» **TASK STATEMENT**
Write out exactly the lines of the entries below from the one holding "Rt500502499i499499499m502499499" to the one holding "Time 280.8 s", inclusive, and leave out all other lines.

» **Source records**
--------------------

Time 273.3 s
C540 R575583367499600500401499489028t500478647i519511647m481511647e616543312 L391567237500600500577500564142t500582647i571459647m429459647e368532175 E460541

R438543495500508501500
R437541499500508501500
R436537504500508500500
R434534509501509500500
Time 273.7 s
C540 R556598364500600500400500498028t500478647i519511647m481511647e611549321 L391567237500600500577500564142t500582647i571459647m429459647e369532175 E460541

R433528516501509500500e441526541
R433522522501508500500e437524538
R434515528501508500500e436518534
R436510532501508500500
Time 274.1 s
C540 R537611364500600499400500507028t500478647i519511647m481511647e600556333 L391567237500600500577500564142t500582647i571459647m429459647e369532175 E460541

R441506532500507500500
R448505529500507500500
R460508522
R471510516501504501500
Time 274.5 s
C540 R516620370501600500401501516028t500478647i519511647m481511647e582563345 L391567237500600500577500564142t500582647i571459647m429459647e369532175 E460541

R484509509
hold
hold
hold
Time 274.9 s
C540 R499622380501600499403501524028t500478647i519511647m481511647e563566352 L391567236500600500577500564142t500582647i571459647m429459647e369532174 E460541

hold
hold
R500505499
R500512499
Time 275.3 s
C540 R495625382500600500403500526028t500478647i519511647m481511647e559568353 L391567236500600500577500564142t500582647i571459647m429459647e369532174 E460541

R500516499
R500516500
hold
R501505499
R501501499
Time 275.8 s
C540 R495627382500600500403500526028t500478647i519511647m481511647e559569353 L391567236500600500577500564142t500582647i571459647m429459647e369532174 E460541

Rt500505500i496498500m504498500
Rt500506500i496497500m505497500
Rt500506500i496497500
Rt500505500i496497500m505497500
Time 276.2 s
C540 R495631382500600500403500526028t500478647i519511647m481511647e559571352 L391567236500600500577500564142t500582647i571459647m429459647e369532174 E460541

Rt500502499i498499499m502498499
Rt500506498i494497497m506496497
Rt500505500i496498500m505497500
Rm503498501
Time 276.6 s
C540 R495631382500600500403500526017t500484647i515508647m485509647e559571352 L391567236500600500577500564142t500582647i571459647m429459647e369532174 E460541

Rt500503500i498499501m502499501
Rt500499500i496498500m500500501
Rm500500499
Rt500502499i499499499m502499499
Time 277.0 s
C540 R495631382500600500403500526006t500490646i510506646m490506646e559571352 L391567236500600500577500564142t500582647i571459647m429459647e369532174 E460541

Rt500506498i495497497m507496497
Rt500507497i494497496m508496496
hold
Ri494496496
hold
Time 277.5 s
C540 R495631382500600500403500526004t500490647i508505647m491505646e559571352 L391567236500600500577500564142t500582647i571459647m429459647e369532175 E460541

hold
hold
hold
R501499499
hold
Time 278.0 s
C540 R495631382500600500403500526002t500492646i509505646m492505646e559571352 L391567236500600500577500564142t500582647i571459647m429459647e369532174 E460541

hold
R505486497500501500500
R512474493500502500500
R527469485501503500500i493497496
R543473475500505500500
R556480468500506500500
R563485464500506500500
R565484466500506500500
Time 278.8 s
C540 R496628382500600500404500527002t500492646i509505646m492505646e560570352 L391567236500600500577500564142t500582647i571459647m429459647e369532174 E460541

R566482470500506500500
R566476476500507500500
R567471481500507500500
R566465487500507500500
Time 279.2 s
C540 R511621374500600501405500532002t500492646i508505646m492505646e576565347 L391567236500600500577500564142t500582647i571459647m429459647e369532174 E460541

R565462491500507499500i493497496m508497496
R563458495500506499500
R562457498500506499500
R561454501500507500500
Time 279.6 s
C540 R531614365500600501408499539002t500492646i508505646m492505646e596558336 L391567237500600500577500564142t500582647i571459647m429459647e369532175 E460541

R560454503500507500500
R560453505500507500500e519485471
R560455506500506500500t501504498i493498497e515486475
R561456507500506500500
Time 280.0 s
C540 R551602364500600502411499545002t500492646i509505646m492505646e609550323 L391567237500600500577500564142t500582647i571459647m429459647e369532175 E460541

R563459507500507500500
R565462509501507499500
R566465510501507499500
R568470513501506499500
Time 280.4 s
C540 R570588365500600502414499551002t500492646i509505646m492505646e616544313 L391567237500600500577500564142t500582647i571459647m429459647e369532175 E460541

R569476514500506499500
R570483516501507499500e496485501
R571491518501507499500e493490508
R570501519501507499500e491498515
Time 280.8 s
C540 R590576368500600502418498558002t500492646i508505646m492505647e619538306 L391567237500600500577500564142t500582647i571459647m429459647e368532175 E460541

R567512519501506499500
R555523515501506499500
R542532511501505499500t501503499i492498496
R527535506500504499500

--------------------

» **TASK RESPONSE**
Rt500502499i499499499m502499499
Time 277.0 s
C540 R495631382500600500403500526006t500490646i510506646m490506646e559571352 L391567236500600500577500564142t500582647i571459647m429459647e369532174 E460541

Rt500506498i495497497m507496497
Rt500507497i494497496m508496496
hold
Ri494496496
hold
Time 277.5 s
C540 R495631382500600500403500526004t500490647i508505647m491505646e559571352 L391567236500600500577500564142t500582647i571459647m429459647e369532175 E460541

hold
hold
hold
R501499499
hold
Time 278.0 s
C540 R495631382500600500403500526002t500492646i509505646m492505646e559571352 L391567236500600500577500564142t500582647i571459647m429459647e369532174 E460541

hold
R505486497500501500500
R512474493500502500500
R527469485501503500500i493497496
R543473475500505500500
R556480468500506500500
R563485464500506500500
R565484466500506500500
Time 278.8 s
C540 R496628382500600500404500527002t500492646i509505646m492505646e560570352 L391567236500600500577500564142t500582647i571459647m429459647e369532174 E460541

R566482470500506500500
R566476476500507500500
R567471481500507500500
R566465487500507500500
Time 279.2 s
C540 R511621374500600501405500532002t500492646i508505646m492505646e576565347 L391567236500600500577500564142t500582647i571459647m429459647e369532174 E460541

R565462491500507499500i493497496m508497496
R563458495500506499500
R562457498500506499500
R561454501500507500500
Time 279.6 s
C540 R531614365500600501408499539002t500492646i508505646m492505646e596558336 L391567237500600500577500564142t500582647i571459647m429459647e369532175 E460541

R560454503500507500500
R560453505500507500500e519485471
R560455506500506500500t501504498i493498497e515486475
R561456507500506500500
Time 280.0 s
C540 R551602364500600502411499545002t500492646i509505646m492505646e609550323 L391567237500600500577500564142t500582647i571459647m429459647e369532175 E460541

R563459507500507500500
R565462509501507499500
R566465510501507499500
R568470513501506499500
Time 280.4 s
C540 R570588365500600502414499551002t500492646i509505646m492505646e616544313 L391567237500600500577500564142t500582647i571459647m429459647e369532175 E460541

R569476514500506499500
R570483516501507499500e496485501
R571491518501507499500e493490508
R570501519501507499500e491498515
Time 280.8 s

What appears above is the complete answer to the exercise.